Mientras Ash se alejaba, silbando la canción Love Is in The Air, Phinn rezó para que su hermano no entendiese la broma.
Estaban en el pasillo, a un metro del teléfono, cuando él la tomó del brazo.
– Llama desde aquí y dile que no puedes salir.
– ¿Quién eres tú para decirme con quién tengo que salir? -exclamó ella.
Ty se negaba a soltar su brazo y el asunto quedó solucionado cuando sonó el teléfono. Pero fue él quien contestó.
– Dígame… sí, Phinn está aquí -lo oyó decir antes de que le pasara el teléfono-. Díselo.
Ella lo fulminó con la mirada mientras tomaba el auricular.
– ¿Sí?
– Espero que no te importe que vuelva a llamar -dijo Kit-. ¿Has pensado en la cena?
Phinn se sentía incómoda con Ty a su lado y se giró un poco, tapando el auricular con la mano.
– Veras, Kit, me temo que no voy a poder…
– Bueno, quizá en otra ocasión entonces -respondió el veterinario, sin poder disimular su decepción.
– Es que tu invitación me pilló por sorpresa. Lo cierto es que he empezado a salir con alguien y…
– Ah, ya veo. Lo siento, no lo sabía. Pero en fin… si lo vuestro no saliera bien, llámame.
– Sí, claro -dijo ella, sintiéndose fatal mientras colgaba-. ¿Satisfecho?
– No te enfades conmigo, Phinnie.
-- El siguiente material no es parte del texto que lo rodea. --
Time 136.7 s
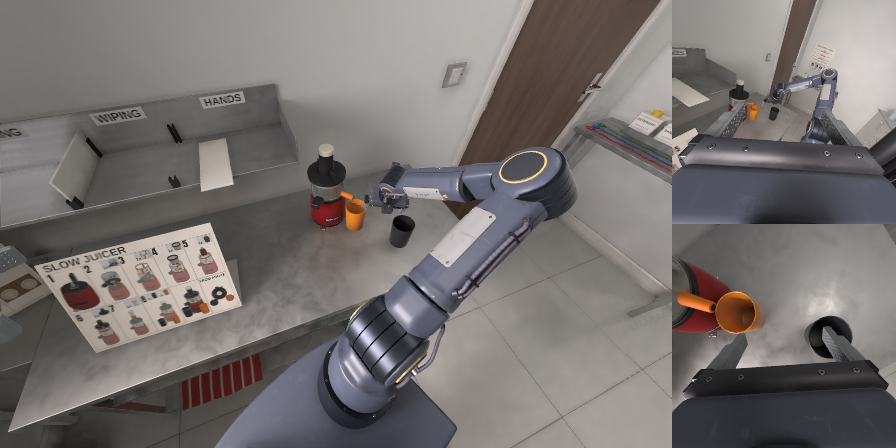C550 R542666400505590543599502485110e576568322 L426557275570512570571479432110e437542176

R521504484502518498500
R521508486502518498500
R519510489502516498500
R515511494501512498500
Ese hombre no significa nada para ti.
– ¿Y tú cómo lo sabes? Podría ser que Kit y yo estuviéramos hechos el uno para el otro.
Ty sacudió la cabeza.
– Te he besado y tú me has devuelto el beso. No me lo habrías devuelto si estuvieras enamorada de ese veterinario.
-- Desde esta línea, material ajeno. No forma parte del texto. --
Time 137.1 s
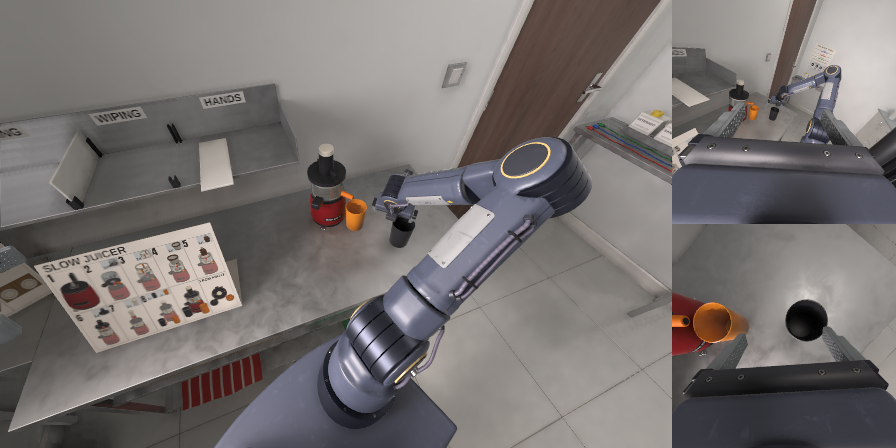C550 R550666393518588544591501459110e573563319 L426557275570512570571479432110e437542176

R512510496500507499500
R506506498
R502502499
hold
Phinn se puso colorada hasta la raíz del pelo.
– ¿Cómo sabes tanto sobre las mujeres? -le espetó, sin saber qué decir-. No, déjalo, no me lo cuentes. No quiero saberlo.
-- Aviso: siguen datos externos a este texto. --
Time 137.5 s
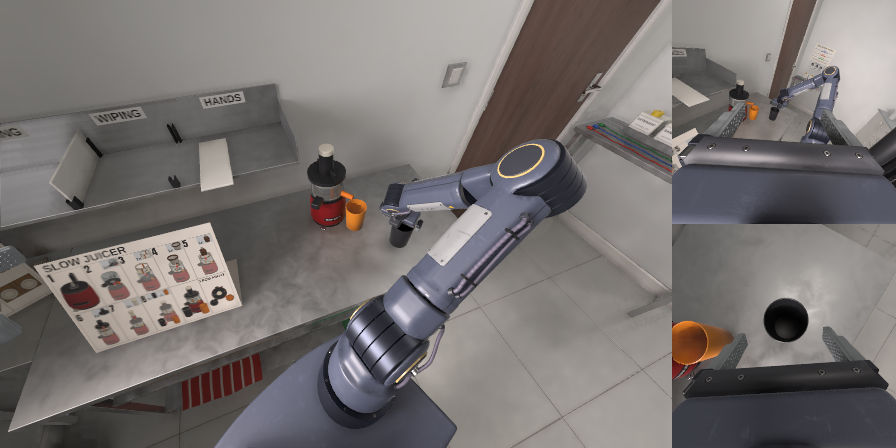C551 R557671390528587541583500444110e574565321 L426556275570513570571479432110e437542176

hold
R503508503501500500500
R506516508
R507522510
Y, después de decir eso, se dio la vuelta para salir del establo.
Pero la verdad era que Ty tenía razón. No le hubiera devuelto un beso a Kit porque no sentía nada por él. Más aún, estando enamorada de Ty Allardyce, la idea de estar en los brazos de otro hombre le resultaba intolerable.
¿Por qué había tenido que enamorarse precisamente de él? Era absurdo. Un hombre como Tyrell Allardyce, millonario y sofisticado, no se enamoraría nunca de una chica de pueblo como ella.
Phinn volvió al establo para charlar con Ruby, sin saber qué hacer con esos recién descubiertos sentimientos. Y había otro problema aún más grave: ¿cómo iba a escondérselo a Ty durante el resto de su estancia en Broadlands Hall?